TrustWORTHY Questions

Will my assets be distributed differently if I have a Living Trust, versus a Will?

With a Will, once probate is completed, all assets must be distributed immediately. With a Trust, the assets may remain indefinitely, since the Trust is a legal entity and “lives on” after the decedent’s death.

If I don’t have a Will, what happens?
Without a Will, the state automatically provides one for you. Your Will will subject you to Probate Law.
Why don’t attorneys tell you about the Living Trust?
Less than 1% of all law school students receive ANY trust law training. They are simply not trained in how to help you avoid probate problems. In many cases, the only reason for not having a trust is the attorney lack of knowledge and their realization that they will not get probate fees.
Do I need to notify my attorney about my Living Trust?
No, when you execute your Trust and Pour-over Will, you nullify any previous Will.
If I have less than $1,000,000 in my estate, why do I need a Living Trust?
In Arizona, if your estate is worth $75,000 or more – you will be subject to probate. In Utah, the probate limit is $60,000+. A Living Trust (by not being subject to probate law) is not governed by probate law, thereby allowing transfer of yours assets to your heirs without extreme fees and unnecessary delay.
How can lawyers justify their fees for probate?
Today’s probate system can not be justified. The entire system is running along unchecked and is extreme in its costs and delays.
If my home is put into the Living Trust, how will it affect my mortgage?
There is no change. You as trustee are still in control and the mortgage follows the asset holder of the real property.
Should I put my personal assets into my Living Trust?
Yes, it is better to transfer all assets into your Trust, thereby eliminating unnecessary conflict from heirs.
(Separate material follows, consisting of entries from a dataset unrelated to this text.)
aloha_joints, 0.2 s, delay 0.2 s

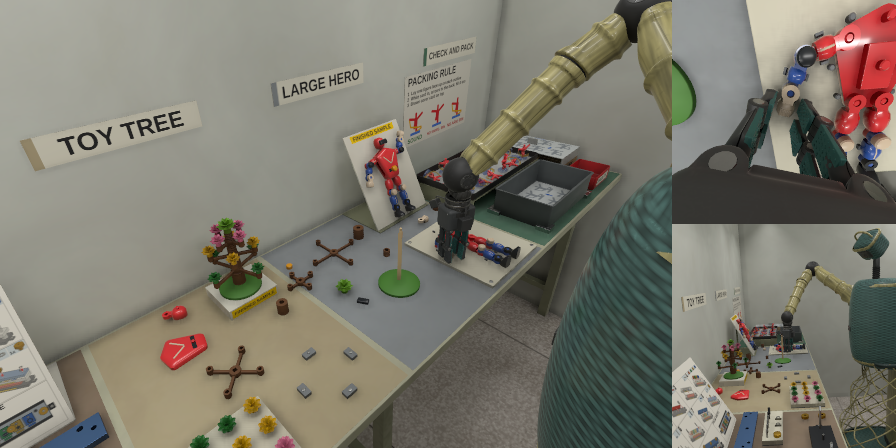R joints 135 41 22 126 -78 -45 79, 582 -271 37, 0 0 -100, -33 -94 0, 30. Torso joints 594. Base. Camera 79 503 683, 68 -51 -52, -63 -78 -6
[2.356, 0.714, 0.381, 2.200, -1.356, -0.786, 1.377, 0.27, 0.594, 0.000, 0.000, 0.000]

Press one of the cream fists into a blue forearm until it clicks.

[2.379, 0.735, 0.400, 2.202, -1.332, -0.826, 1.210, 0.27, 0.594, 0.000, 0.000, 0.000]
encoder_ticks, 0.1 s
Can Joint Tenancy avoid probate?
Yes and No – The probate process can be eliminated on the death of the first spouse if assets are held in Joint Tenancy. However, when the second joint tenant dies, all assets in the estate must be probated — plus you lose half of the Stepped Up Basis when the first death occurs.
Is the Living Trust recognized in all 50 states?
Yes, the trust is valid.
Can two people living together, but unmarried, create a Living Trust?
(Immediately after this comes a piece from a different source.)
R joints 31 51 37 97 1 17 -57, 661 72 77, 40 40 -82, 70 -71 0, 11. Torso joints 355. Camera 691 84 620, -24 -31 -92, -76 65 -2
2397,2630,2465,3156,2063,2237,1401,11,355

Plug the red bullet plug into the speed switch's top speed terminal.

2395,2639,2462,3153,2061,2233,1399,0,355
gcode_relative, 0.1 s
Yes, it’s quite common to have an A-B Trust that identifies the separate property of two individuals, and is especially appropriate when they have purchased property together.
Is an A-B Trust one Trust or two trusts?
It is one Trust while both Trustees are living, but can be divided (at the death of the first spouse) and used to determine the difference between the decedent’s assets and the survivor’s assets.
Can I name a charity as beneficiary of my Living Trust?
Yes, by a properly written Living Trust.
Should I advise my children that I have a Living Trust?
It is not necessary, however, you should always tell your Successor Trustees (who might be your children) where your documents are kept.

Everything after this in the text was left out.